The Daily Star is the British newspaper that offered Sun readers something more mentally stimulating, or at least, some slightly longer words. It was the latest and last new newspaper to be published in the country since the Daily Worker, now named The Morning Star, a left-wing journal easily distinguished from its tabloid name-alike by the absence of boobs. The Daily Star, or just "the Star" is somewhat to the right of center, though focusing less on the political balance between left and right and more on keeping the boobs equally sized and preferably equidistant from the center. As such it continues the tradition of topless "Babes" established by The Sun's page three girls, and wouldn't last ten seconds in the USA, where nudity at the breakfast table has yet to make an impression on the print media. I must admit, after years in the States I was almost embarrassed to look at the Babes page here even though when I lived in England, I wouldn't have looked twice. Well, maybe just twice. But not thought much of it. How different we are here, happily selling such brain-dead nonsense as "Obama baby found on Moon" at the checkouts but balking at the odd pair of boobs with our breakfast bacon.
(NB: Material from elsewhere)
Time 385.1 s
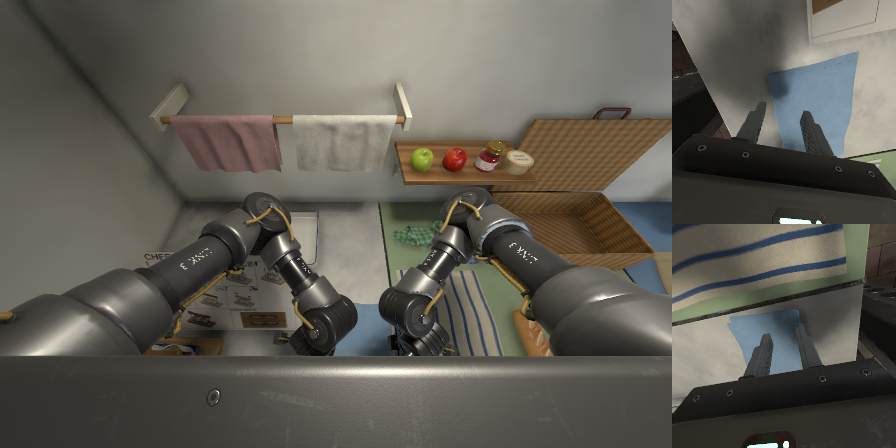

Apart from the photographic interest, the paper is largely concerned with the lighter side of the news, plus celeb gossip and sports. If the serious news happens to be sensational and hopefully involves celebs, sportsmen, royals, or vegetables shaped like the Virgin Mary, this is the place to read it. Or if not read it, at least look at the pictures.
But it's more intellectually challenging than its major rival, The Sun. According to Google, a massive 86% of readers are at the "intermediate" level, while The Sun manages only 70% and has double the amount of "basic" readers. Neither does terribly well in the "advanced" league, scoring 2%, but that's no huge surprise, because both papers know their markets and don't mess with them.
Nobody out-Murdochs Murdoch, which means that the Star might attract some Sun readers, but can't hope to achieve the same crass vulgarity which its mortal enemy pulls off so effortlessly. It claims to be Britain's most successful newspaper, but I don't know what it's the most successful at, as it's not saying.
If you're an expat, a trip to the website will fill you with either nostalgia or despair for the old country. I guess, like the topless babes, it all depends how you look at it.